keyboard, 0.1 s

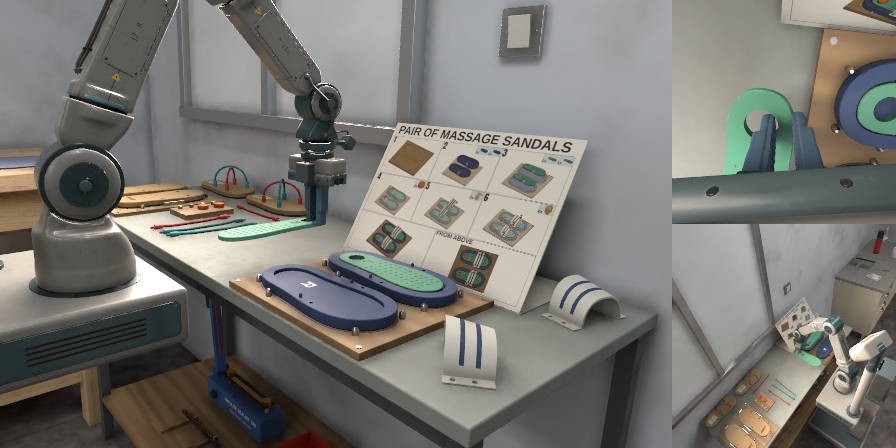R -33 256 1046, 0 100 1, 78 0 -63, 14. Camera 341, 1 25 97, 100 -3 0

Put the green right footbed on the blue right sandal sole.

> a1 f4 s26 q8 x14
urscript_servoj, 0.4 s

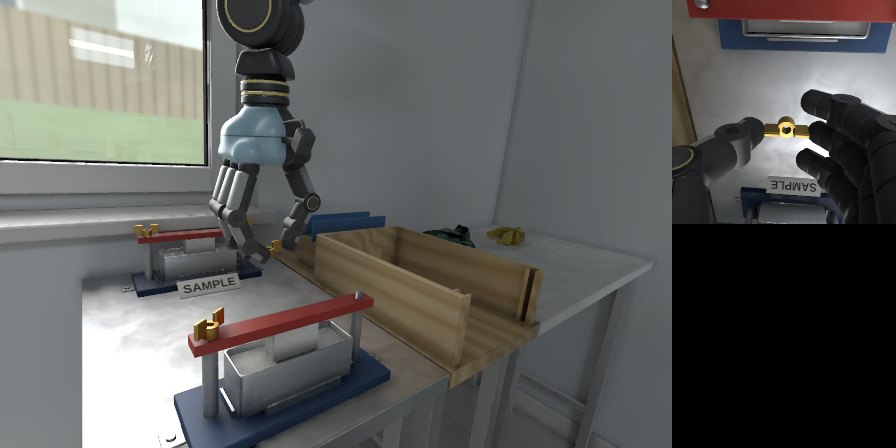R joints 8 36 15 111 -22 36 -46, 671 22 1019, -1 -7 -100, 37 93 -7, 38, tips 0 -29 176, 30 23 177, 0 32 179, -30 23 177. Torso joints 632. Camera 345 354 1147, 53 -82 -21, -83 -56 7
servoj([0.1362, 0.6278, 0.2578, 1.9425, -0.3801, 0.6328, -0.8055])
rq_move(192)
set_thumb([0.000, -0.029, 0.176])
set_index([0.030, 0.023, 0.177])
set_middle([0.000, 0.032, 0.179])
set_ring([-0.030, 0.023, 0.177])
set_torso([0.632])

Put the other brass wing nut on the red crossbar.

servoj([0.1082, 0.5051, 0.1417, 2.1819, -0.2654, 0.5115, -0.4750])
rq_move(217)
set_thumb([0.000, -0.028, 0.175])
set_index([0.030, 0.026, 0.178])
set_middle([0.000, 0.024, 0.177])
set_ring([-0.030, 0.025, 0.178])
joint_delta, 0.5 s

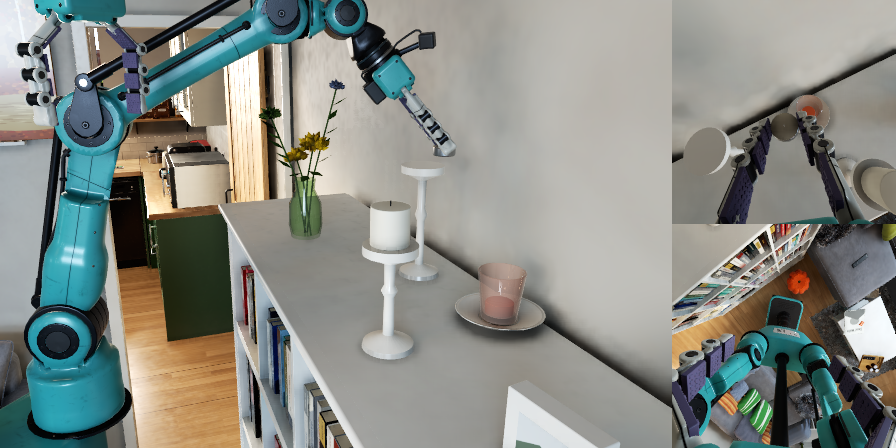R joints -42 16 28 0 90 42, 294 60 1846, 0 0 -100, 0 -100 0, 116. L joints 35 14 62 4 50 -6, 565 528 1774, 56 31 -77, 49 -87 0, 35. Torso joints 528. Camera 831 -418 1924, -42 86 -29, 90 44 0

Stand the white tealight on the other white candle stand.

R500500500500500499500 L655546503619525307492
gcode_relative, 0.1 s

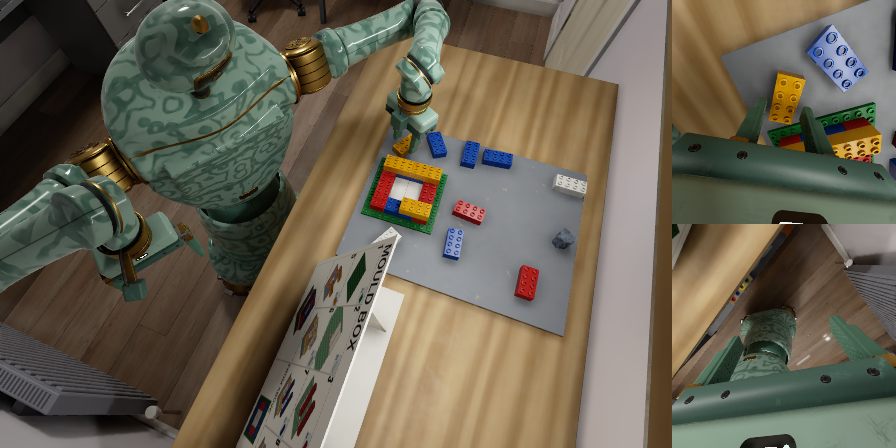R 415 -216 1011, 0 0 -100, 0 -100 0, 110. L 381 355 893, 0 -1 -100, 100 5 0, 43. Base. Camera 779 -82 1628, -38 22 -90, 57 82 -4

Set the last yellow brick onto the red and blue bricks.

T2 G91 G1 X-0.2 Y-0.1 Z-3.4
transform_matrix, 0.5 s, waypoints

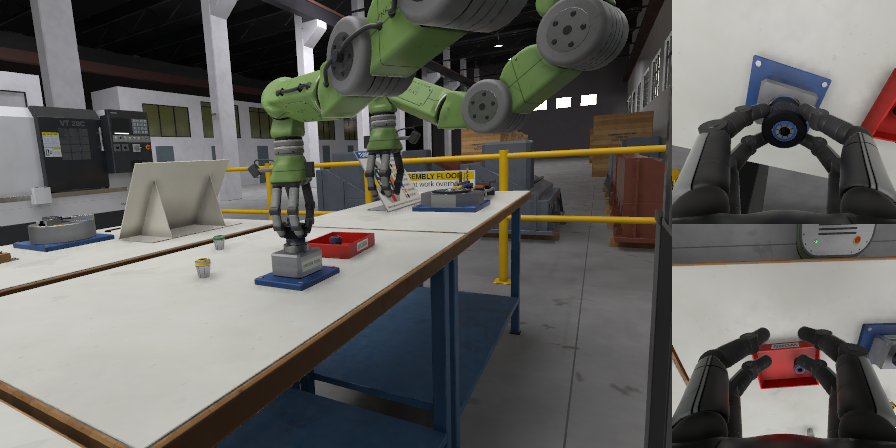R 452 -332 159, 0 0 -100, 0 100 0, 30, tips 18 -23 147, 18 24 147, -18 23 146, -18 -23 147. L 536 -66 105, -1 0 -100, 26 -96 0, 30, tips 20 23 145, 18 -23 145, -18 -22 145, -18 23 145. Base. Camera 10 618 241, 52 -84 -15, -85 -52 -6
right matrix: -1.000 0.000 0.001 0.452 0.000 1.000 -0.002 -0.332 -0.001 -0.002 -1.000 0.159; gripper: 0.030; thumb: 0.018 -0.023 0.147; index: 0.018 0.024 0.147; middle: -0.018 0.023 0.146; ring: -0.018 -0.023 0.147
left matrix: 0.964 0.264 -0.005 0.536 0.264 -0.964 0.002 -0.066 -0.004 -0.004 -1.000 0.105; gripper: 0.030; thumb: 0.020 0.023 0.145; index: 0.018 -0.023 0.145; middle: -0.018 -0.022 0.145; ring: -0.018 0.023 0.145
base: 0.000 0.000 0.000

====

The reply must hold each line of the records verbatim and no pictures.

keyboard, 0.1 s

R -33 256 1046, 0 100 1, 78 0 -63, 14. Camera 341, 1 25 97, 100 -3 0

Put the green right footbed on the blue right sandal sole.

> a1 f4 s26 q8 x14
urscript_servoj, 0.4 s

R joints 8 36 15 111 -22 36 -46, 671 22 1019, -1 -7 -100, 37 93 -7, 38, tips 0 -29 176, 30 23 177, 0 32 179, -30 23 177. Torso joints 632. Camera 345 354 1147, 53 -82 -21, -83 -56 7
servoj([0.1362, 0.6278, 0.2578, 1.9425, -0.3801, 0.6328, -0.8055])
rq_move(192)
set_thumb([0.000, -0.029, 0.176])
set_index([0.030, 0.023, 0.177])
set_middle([0.000, 0.032, 0.179])
set_ring([-0.030, 0.023, 0.177])
set_torso([0.632])

Put the other brass wing nut on the red crossbar.

servoj([0.1082, 0.5051, 0.1417, 2.1819, -0.2654, 0.5115, -0.4750])
rq_move(217)
set_thumb([0.000, -0.028, 0.175])
set_index([0.030, 0.026, 0.178])
set_middle([0.000, 0.024, 0.177])
set_ring([-0.030, 0.025, 0.178])
joint_delta, 0.5 s

R joints -42 16 28 0 90 42, 294 60 1846, 0 0 -100, 0 -100 0, 116. L joints 35 14 62 4 50 -6, 565 528 1774, 56 31 -77, 49 -87 0, 35. Torso joints 528. Camera 831 -418 1924, -42 86 -29, 90 44 0

Stand the white tealight on the other white candle stand.

R500500500500500499500 L655546503619525307492
gcode_relative, 0.1 s

R 415 -216 1011, 0 0 -100, 0 -100 0, 110. L 381 355 893, 0 -1 -100, 100 5 0, 43. Base. Camera 779 -82 1628, -38 22 -90, 57 82 -4

Set the last yellow brick onto the red and blue bricks.

T2 G91 G1 X-0.2 Y-0.1 Z-3.4
transform_matrix, 0.5 s, waypoints

R 452 -332 159, 0 0 -100, 0 100 0, 30, tips 18 -23 147, 18 24 147, -18 23 146, -18 -23 147. L 536 -66 105, -1 0 -100, 26 -96 0, 30, tips 20 23 145, 18 -23 145, -18 -22 145, -18 23 145. Base. Camera 10 618 241, 52 -84 -15, -85 -52 -6
right matrix: -1.000 0.000 0.001 0.452 0.000 1.000 -0.002 -0.332 -0.001 -0.002 -1.000 0.159; gripper: 0.030; thumb: 0.018 -0.023 0.147; index: 0.018 0.024 0.147; middle: -0.018 0.023 0.146; ring: -0.018 -0.023 0.147
left matrix: 0.964 0.264 -0.005 0.536 0.264 -0.964 0.002 -0.066 -0.004 -0.004 -1.000 0.105; gripper: 0.030; thumb: 0.020 0.023 0.145; index: 0.018 -0.023 0.145; middle: -0.018 -0.022 0.145; ring: -0.018 0.023 0.145
base: 0.000 0.000 0.000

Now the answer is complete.